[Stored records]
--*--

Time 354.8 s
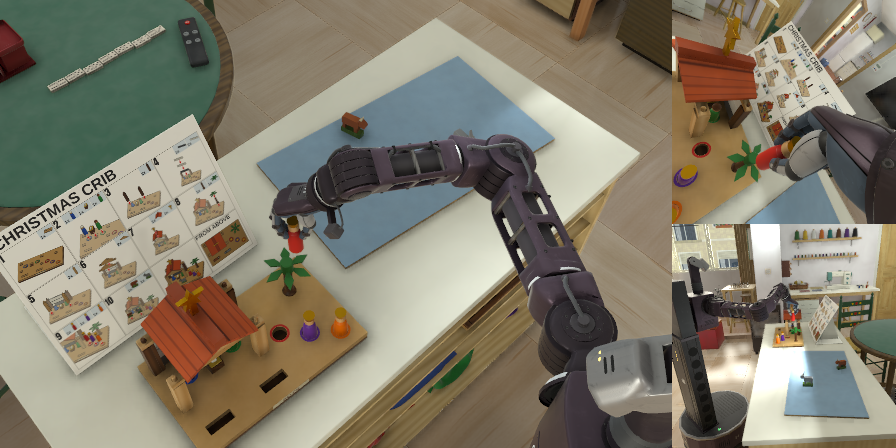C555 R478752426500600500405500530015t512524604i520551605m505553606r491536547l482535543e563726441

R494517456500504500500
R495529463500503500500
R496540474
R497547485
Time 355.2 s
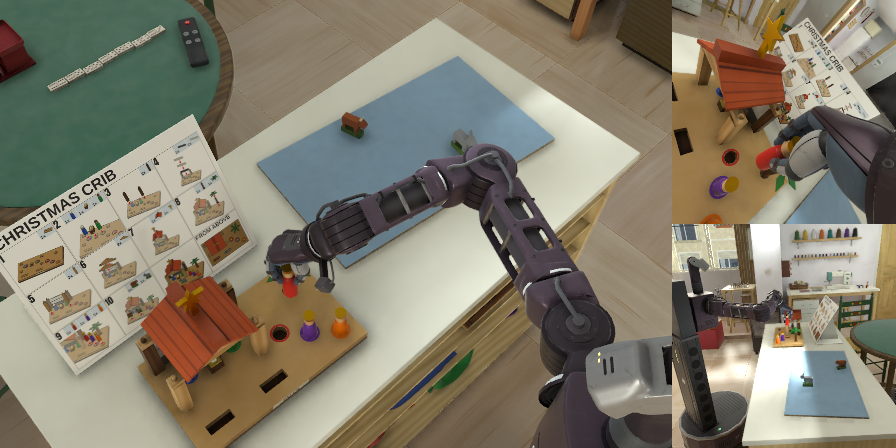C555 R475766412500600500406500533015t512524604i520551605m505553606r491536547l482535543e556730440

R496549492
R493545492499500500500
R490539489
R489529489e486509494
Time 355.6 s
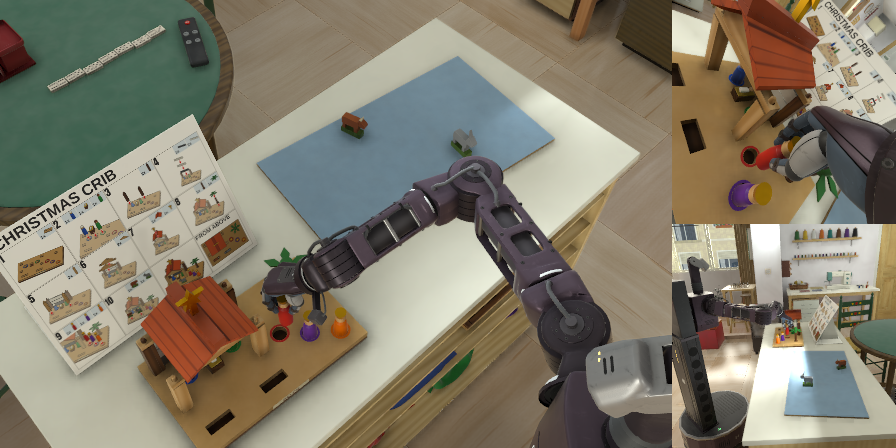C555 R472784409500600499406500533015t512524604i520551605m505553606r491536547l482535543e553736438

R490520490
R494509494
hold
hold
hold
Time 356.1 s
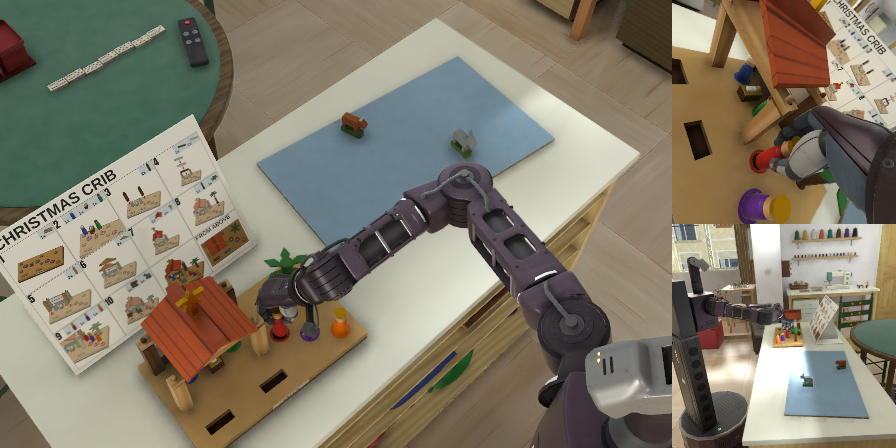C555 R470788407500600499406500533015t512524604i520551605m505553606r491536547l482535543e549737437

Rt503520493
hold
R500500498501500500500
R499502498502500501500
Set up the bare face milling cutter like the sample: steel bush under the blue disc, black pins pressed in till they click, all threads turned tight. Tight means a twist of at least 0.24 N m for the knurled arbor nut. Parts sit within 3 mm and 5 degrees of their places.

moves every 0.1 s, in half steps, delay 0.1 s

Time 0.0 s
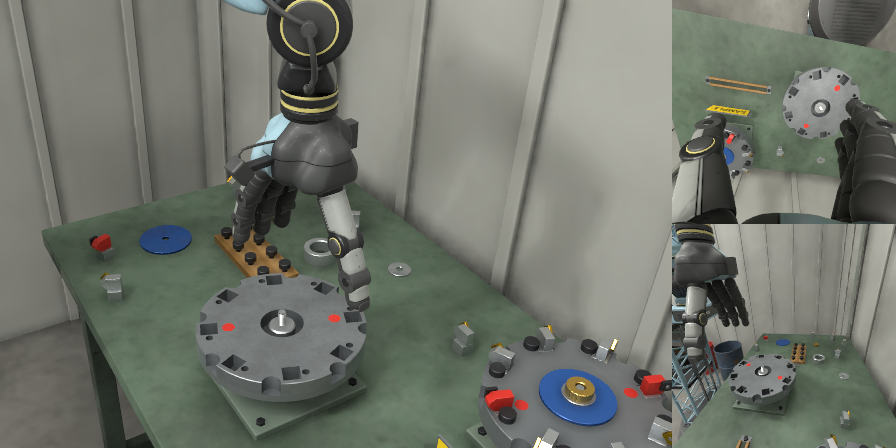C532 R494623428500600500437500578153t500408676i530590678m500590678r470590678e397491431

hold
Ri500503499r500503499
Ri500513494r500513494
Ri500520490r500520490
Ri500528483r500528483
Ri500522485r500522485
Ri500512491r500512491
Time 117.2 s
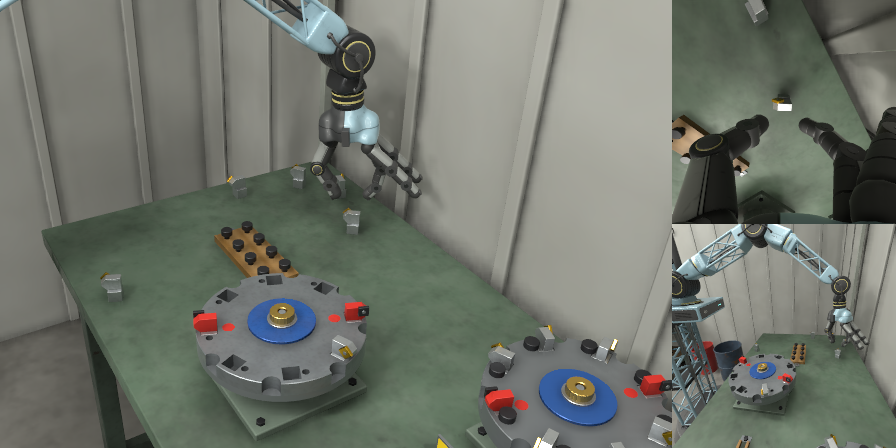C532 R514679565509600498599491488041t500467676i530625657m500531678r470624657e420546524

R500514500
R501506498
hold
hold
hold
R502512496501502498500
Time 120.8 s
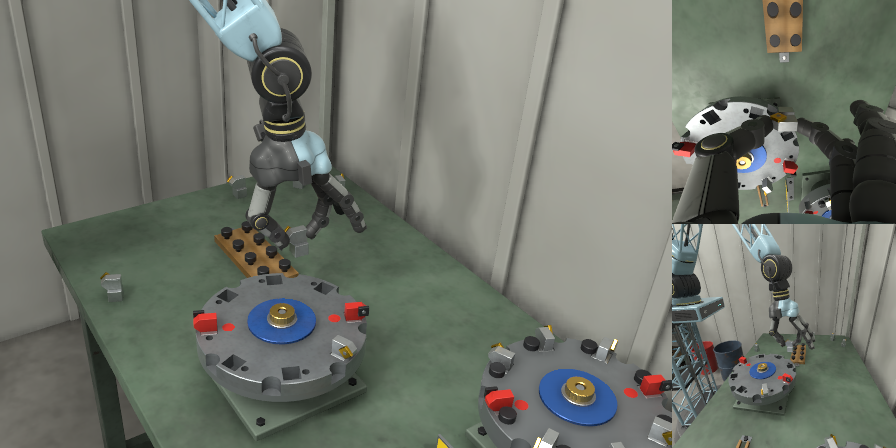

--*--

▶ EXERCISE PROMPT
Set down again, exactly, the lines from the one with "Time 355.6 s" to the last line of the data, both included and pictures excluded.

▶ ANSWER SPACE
Time 355.6 s
C555 R472784409500600499406500533015t512524604i520551605m505553606r491536547l482535543e553736438

R490520490
R494509494
hold
hold
hold
Time 356.1 s
C555 R470788407500600499406500533015t512524604i520551605m505553606r491536547l482535543e549737437

Rt503520493
hold
R500500498501500500500
R499502498502500501500
Set up the bare face milling cutter like the sample: steel bush under the blue disc, black pins pressed in till they click, all threads turned tight. Tight means a twist of at least 0.24 N m for the knurled arbor nut. Parts sit within 3 mm and 5 degrees of their places.

moves every 0.1 s, in half steps, delay 0.1 s

Time 0.0 s
C532 R494623428500600500437500578153t500408676i530590678m500590678r470590678e397491431

hold
Ri500503499r500503499
Ri500513494r500513494
Ri500520490r500520490
Ri500528483r500528483
Ri500522485r500522485
Ri500512491r500512491
Time 117.2 s
C532 R514679565509600498599491488041t500467676i530625657m500531678r470624657e420546524

R500514500
R501506498
hold
hold
hold
R502512496501502498500
Time 120.8 s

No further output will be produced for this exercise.